Reid:That's the point, you and I definitely agree on that, because we have this sense there's this great military action that our military can make a change in the Middle East, that they haven't been able to do for generations. You mentioned Dick Cheney. He's back on the hill, talking with lawmakers, talking with Republicans. Harry Reid, very skeptical of that, saying he thinks lawmakers need to be careful taking advice from the ultimate neocon, of whom he said is more responsible than anyone else for the worst foreign policy disaster in the history of the country. Is it alarming, I guess, people are still listening to this guy on Capitol Hill, at the same time?
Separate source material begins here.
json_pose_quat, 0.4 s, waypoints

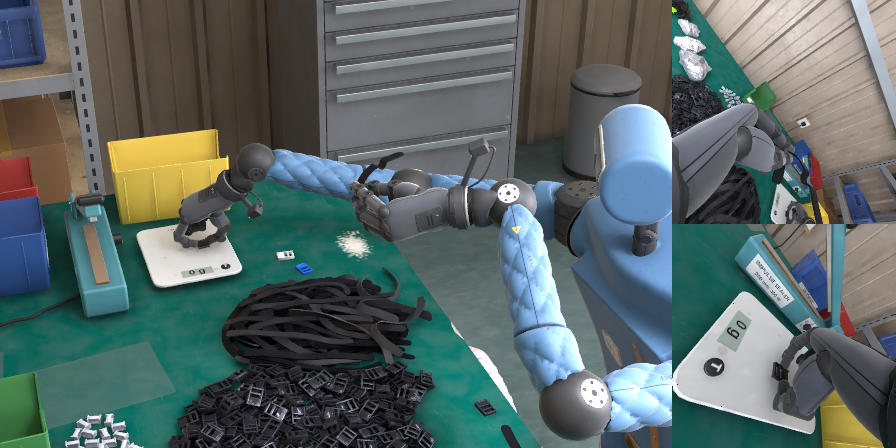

Matthews: All these neocons have come out from undercover. They hid for a while during when the Iraq war broke bad. I mean Robert Kagan’s back on the front page of the review section of the Wall Street Journal this Saturday. Bill Kristol is on "Morning Joe" all the time popping up his head. Dick Cheney has come back from hiding. They’re all over the place now because here is their chance to escalate. Their answer to every problem is escalate. More firepower, more attacks, more Arabs dead on international television. And somehow out of that there’s gonna be an end to that. One thing we know how to do is escalate. We know how to do that. We know how to escalate in Kuwait and Saddam Hussein. We know how to escalate that. It led to al Qaeda. And then we go from 9/11, we go, oh, we can escalate that. Don't go back just to get al Qaeda. Let's go into Iraq. That will escalate it further. Now we're going into Syria. Do we really think a bombing campaign of ISIS isn't exactly what they wanted us to do when they started beheading our people? That's what they want. They draw us into more warfare. This is tricky because even though I can analyze it sitting here, it's easy to do what I’m doing, the hard thing is for the President to analyze it and also deal with the tremendous, visceral, gut reaction of Americans to the sight of Americans being beheaded which we declared in our polling to be the biggest news story in five years. Certainly, he's reacting to that. We better be careful here. Don't react all the time in the same mechanical way that's expected by our enemy because they will come up with a new set of tricks.
Matthews' position in the above seems to be we never should have stopped Saddam from taking over Kuwait; al Qaeda loved the Western world until we invaded Iraq in 2003; when ISIS threatened to invade the U.S. even before we started bombing they were just joking; the Yazidis who were starving and dying of thirst on top of a mountain surrounded by ISIS should have been allowed to die; and any reaction to the horrible murder of two Americans by ISIS is an overreaction. Those aren't Matthews' words but it is the result of not initiating any of the actions he criticized. 

1 comment:

Unknown said...

“We owe our American friends our lives. Our children will always remember that there was someone who felt our struggle and made a long journey to protect innocent people.” Yeah, right. I bet someone really said that. The whole speech was a crock. Particularly the fantasy about Islam.